La presencia que alguna vez fue Chuck se dirigió a él: “Carlos, debes regresar a nuestro mundo. Veo que mis amigos están en manos de los reptilianos, y necesitan de tu ayuda.”
“Extiende tu mano.”
Con temor, Carlos hizo lo que le fue indicado. En la palma de su mano se materializó un objeto hexagonal, y un arete en forma de lágrima.
“Introduce el arete en el centro del hexágono cuando estés listo. Una nave anunnaki registrará tu llamada y vendrá en tu rescate.”

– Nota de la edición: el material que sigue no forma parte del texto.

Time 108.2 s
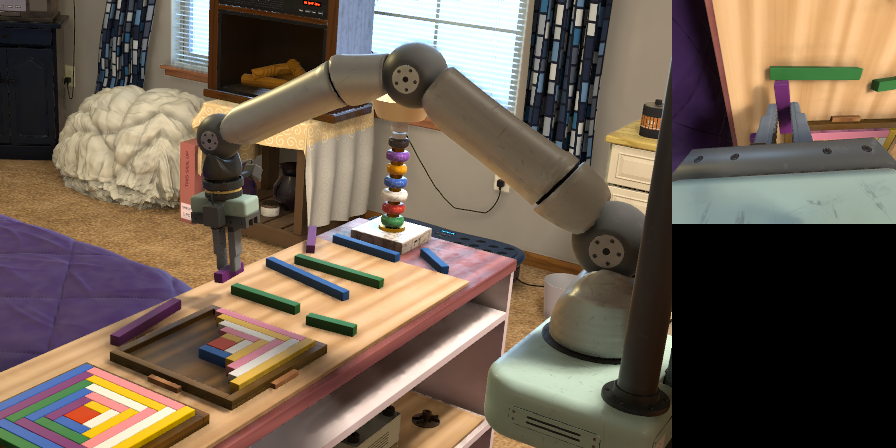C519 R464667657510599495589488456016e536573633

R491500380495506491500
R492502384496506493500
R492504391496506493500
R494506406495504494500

“Presta atención: ahora implantaré en tu mente un breve recuento de lo que ha sucedido, e información que permitirá a mis amigos enfrentar el peligro que los acecha. Deja que los anunnaki lean esto que te comparto.”
Imágenes llenaron la cabeza de Carlos.
Al finalizar la transferencia, preguntó: “¿No vendrás conmigo? ¿Qué he de decirle a tu sobrina?”
En su mente se dibujó la respuesta que entregaría a Vera: “En la casa de mi Padre hay muchas moradas, y en cada una hay una puerta…”
El ente de luz emprendió el vuelo hacia las alturas.
Carlos sonrió y dijo: “Algún día nos veremos.”
Introdujo el arete al hexágono, y se dispuso a esperar su transporte a la Tierra.